No. 17789 | Wash. | Oct 5, 1923

Fullerton, J.

— On September 9, 1913, the Icicle Canal Company, then a corporation organized under the laws of the state of Washington, and being then the owner of certain water rights and a system of canals for delivering water situated in the Wenatchee Irrigating District, contracted to sell to I. A.' Baker and Emma S. Baker, for irrigating purposes, 2,228-10,000 of one cubic foot of water per second of time, agreeing to deliver the water from its canal system. The purchase price agreed upon was a lump *605sum of $3,899, due May 1, 1919, and a maintenance charge of $55.70 per year. Soon thereafter the corporation sold, assigned and conveyed all of its property, including its water contracts, to the Icicle Canal Company, Incorporated, a corporation organized under the laws of the state of Nevada. The corporation first named had- also entered into numerous other contracts similar to the contract entered into with Baker and wife, and the obligations of these contracts the Nevada corporation undertook to perform. The latter corporation became involved in financial difficulties and was unable to deliver water in accordance with the terms of its contracts, and in April, 1918, at the suit of a creditor brought in the United States district court for the eastern district of Washington, a receiver was appointed of its property and effects.

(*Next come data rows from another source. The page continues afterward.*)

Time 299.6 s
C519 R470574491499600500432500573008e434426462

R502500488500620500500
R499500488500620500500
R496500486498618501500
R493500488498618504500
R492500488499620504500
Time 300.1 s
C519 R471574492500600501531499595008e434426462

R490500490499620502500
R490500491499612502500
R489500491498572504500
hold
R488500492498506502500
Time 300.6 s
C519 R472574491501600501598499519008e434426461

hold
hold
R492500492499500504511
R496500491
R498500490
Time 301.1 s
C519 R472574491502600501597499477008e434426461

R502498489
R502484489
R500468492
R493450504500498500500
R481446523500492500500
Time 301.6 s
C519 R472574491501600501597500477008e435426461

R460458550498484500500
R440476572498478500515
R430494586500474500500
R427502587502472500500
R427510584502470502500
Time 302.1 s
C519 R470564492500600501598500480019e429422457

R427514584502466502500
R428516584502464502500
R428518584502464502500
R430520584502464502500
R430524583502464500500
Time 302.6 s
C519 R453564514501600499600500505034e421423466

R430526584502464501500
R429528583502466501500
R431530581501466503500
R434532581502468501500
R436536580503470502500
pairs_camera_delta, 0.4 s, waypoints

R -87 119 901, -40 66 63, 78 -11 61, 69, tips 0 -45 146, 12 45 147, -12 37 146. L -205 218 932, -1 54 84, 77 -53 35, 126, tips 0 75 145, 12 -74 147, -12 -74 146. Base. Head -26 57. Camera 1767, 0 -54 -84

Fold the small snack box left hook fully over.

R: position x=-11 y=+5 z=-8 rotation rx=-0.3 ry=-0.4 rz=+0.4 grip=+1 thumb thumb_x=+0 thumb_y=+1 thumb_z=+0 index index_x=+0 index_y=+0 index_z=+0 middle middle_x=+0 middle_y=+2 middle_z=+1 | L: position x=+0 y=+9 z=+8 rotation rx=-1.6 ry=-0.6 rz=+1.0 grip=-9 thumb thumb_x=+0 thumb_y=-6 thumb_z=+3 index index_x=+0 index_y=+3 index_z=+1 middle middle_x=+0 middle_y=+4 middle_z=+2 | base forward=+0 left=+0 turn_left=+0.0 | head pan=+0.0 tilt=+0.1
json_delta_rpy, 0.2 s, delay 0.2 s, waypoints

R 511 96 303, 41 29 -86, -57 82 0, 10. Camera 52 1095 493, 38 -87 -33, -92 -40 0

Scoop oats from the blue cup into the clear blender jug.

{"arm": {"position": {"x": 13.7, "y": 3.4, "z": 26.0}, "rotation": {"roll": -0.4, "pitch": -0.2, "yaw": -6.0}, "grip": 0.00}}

After it became apparent that the Nevada corporation would be unable to comply with the water contracts entered into by its predecessor, the holders of the contracts formed a public irrigation district under the name of Icicle Irrigation District, pursuant to the provisions of the statute authorizing the organization of such districts. (Bern. Comp. Stat., §7417 et seq.) [P. C. § 3197.] On July 31, 1918, the Nevada corporation, with the consent of the court in which the receivership proceeding was pending, conveyed, by title absolute, to the Icicle Irrigation District, all of its irrigation system and works, reserving, however, the right to seven and one-half cubic feet of water per one second of time,' to be delivered at such places on the irrigation system as it should select. Following this conveyance, the receiver was discharged and the receivership action dismissed. The contract of sale in no manner obligated the irrigation district to perform the contracts entered into by the predecessor of the *606grantor; nor was tlie water reserved to be appropriated to that purpose. The irrigation district took possession of the water system immediately on the execution of the conveyance, and from that time has supplied its members with water from the system. It has not, however, recognized in any manner the contracts of its predecessor in interest. It has treated its purchase as being without lien or incumbrance, and has charged its users with the cost of supply. This cost has averaged in excess of twenty dollars per acre per year for the time it has operated the system, whereas the private corporation agreed to supply the water to the user perpetually at a maintenance cost of less than two dollars per acre per year.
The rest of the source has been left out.